Year 9, Number 36, April 2007


PET/CT; State of the art and future prospects



PET radiotracers

Unstable nuclides which emit positron are used in PET imaging.  The positron has the same mass as an orbital electron but is positively charged.  A unique characteristic of the positron is that it can not exist at rest in nature. Once it loses its kinetic energy, the positron immediately combines with a negatively charged electron and undergoes annihilation reaction in which the masses of the two particles are completely converted into energy in the form of two 0.511-Mev annihilation photons, which leave their production site at 180 degrees from each other. The coincidence (simultaneous) detection of the two 511-keV gamma rays forms the basis for imaging with PET 67.

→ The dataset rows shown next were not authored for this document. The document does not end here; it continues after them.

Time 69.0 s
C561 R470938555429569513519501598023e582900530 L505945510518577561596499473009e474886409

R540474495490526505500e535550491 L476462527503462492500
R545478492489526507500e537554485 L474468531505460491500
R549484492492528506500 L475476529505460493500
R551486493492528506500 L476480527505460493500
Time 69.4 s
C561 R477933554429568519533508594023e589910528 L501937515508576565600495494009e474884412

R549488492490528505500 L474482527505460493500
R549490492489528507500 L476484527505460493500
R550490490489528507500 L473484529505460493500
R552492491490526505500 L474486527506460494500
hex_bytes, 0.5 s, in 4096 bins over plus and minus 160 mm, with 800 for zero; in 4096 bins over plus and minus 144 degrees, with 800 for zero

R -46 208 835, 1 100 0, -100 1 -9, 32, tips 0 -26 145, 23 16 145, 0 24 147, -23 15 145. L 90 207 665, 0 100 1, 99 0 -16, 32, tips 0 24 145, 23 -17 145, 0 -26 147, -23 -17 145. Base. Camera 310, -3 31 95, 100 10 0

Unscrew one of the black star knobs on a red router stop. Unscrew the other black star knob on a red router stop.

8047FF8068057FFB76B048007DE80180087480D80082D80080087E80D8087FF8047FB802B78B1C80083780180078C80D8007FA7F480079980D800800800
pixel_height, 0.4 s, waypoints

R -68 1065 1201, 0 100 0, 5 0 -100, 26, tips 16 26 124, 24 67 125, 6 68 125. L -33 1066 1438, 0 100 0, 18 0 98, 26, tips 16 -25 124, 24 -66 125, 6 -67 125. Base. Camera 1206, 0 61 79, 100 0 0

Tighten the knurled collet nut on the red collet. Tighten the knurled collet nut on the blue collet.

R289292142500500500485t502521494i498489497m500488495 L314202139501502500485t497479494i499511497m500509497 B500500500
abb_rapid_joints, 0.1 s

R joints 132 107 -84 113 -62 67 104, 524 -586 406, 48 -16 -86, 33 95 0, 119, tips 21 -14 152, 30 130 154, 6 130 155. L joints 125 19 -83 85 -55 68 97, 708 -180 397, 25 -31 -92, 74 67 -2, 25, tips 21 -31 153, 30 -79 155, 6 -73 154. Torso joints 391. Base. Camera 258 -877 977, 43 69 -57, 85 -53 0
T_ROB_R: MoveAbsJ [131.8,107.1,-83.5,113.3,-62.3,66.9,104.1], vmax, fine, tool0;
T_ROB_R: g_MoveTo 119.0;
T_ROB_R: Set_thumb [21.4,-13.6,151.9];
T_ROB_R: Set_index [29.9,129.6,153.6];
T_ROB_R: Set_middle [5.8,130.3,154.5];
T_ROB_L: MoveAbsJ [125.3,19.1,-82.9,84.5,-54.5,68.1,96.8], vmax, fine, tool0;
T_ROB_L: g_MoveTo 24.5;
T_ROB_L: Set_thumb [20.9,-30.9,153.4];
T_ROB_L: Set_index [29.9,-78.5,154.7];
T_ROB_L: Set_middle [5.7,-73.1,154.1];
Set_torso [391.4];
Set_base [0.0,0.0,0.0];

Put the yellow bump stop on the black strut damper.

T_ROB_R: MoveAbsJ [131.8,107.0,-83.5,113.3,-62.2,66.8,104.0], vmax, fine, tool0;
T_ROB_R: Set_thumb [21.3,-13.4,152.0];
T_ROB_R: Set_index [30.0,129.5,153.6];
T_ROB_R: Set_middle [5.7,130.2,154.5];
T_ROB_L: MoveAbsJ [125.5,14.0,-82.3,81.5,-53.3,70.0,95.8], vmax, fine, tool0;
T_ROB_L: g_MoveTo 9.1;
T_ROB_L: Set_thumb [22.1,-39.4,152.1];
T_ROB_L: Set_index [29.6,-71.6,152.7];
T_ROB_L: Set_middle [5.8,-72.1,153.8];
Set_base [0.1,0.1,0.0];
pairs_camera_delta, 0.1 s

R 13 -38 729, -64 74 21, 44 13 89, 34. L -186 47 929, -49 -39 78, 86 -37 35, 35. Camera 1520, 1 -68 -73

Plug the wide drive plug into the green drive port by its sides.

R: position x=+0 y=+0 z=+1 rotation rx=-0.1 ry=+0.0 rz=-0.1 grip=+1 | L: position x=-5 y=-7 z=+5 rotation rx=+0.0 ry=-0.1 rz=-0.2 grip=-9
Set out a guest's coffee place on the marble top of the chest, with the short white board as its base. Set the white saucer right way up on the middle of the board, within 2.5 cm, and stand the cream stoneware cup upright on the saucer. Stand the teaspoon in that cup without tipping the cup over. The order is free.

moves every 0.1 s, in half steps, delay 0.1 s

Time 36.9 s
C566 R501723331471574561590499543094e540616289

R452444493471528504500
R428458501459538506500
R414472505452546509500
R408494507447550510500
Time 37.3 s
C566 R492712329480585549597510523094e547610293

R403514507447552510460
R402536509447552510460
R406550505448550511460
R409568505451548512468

The biologic ubiquity of the elements available as positron emitters gives PET an unprecedented power to image the distribution and kinetics of natural and analog biologic tracers 8. The most commonly used radiotracer in clinical practice and the study of cancers is FDG labeled with 18F. The FDG actively fixes at the cellular level thanks to glucose transporters, is phosphorylated and no longer metabolized, and therefore remains trapped within the cell. Positron-emitting radionuclides with a very short half-life, such as oxygen-15, nitrogen-13 and carbon-11, can only be used at the production sites equipped with a cyclotron. 18F with a relatively  longer half-life of about 110 min can instead be distributed from the production site to other centers equipped with only a scanner and which are within two hours traveling distance. Other radiotracers contribute to the study of protein  metabolism (11C-methionine, 11C-tyrosine), the extent of cellular proliferation (18F-fluorothymidine) , the metabolism of membrane phospholipids (11C-choline), hypoxia (18F-fluo-romisonidazole), apoptosis (18F-annexin V) and angiogenesis (18F-rginine-glycine aspartic acid). Tumors take up PET radiotracers more intensely than healthy tissue and are therefore recognizable as areas of increased radioactive concentration 2.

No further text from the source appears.